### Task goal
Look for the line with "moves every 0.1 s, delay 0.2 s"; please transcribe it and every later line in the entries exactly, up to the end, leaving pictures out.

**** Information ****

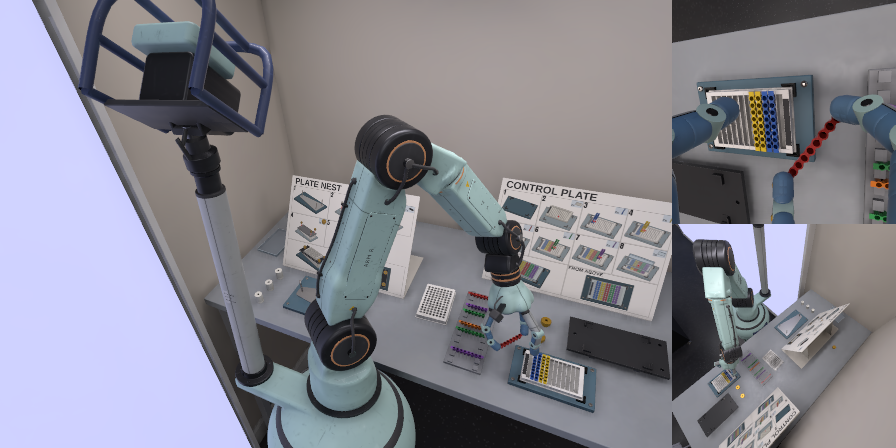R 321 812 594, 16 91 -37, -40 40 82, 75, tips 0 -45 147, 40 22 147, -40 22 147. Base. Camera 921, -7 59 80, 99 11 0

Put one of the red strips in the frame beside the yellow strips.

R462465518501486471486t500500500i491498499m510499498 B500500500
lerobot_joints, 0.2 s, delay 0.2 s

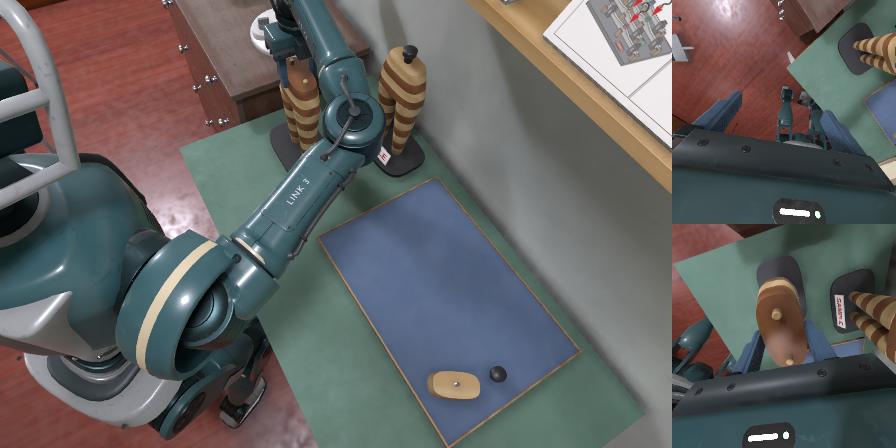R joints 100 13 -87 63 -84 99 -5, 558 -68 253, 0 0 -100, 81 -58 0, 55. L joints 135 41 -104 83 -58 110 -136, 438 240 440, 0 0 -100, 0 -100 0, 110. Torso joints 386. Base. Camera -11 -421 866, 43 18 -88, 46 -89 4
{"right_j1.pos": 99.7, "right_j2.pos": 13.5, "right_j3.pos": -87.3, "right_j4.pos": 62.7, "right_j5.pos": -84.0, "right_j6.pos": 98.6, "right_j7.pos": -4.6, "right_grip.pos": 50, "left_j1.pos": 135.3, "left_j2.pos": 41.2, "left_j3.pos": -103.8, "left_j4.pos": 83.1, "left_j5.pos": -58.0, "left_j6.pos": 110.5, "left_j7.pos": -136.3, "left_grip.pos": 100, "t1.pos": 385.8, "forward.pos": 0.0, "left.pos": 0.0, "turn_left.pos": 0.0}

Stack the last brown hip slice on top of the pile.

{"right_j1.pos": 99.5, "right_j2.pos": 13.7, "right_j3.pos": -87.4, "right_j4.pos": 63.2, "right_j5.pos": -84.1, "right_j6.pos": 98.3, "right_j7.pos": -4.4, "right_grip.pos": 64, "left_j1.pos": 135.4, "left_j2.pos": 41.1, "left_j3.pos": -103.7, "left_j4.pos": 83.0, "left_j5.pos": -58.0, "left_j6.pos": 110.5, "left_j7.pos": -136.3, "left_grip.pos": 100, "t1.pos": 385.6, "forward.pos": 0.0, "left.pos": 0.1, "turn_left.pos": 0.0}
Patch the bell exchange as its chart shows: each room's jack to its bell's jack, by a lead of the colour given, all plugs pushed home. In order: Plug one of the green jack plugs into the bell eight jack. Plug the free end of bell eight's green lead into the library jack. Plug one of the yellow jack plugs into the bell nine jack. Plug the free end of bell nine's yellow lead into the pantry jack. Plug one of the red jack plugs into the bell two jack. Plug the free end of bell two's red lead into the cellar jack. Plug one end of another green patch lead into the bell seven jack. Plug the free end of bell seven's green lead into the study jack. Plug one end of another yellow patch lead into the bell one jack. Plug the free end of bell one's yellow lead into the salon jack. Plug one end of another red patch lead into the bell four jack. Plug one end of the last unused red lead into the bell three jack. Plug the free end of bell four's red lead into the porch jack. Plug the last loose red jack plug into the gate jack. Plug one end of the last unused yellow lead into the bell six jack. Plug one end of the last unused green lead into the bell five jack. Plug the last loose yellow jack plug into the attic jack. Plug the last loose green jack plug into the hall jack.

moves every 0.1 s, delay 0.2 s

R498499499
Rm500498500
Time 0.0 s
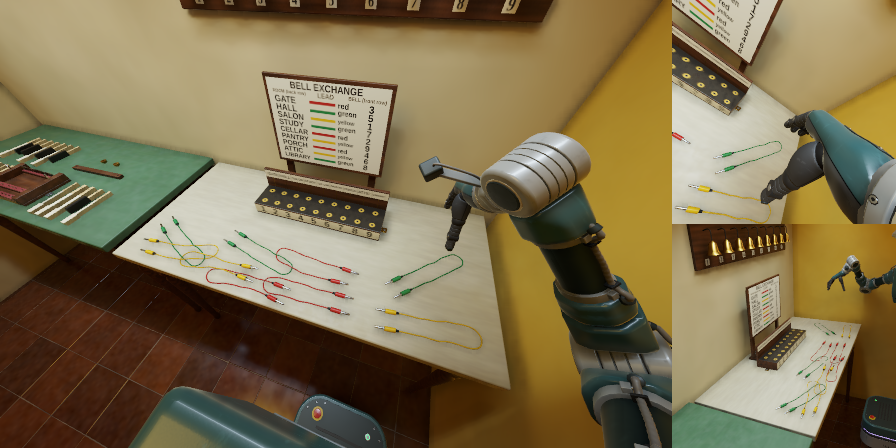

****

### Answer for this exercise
moves every 0.1 s, delay 0.2 s

R498499499
Rm500498500
Time 0.0 s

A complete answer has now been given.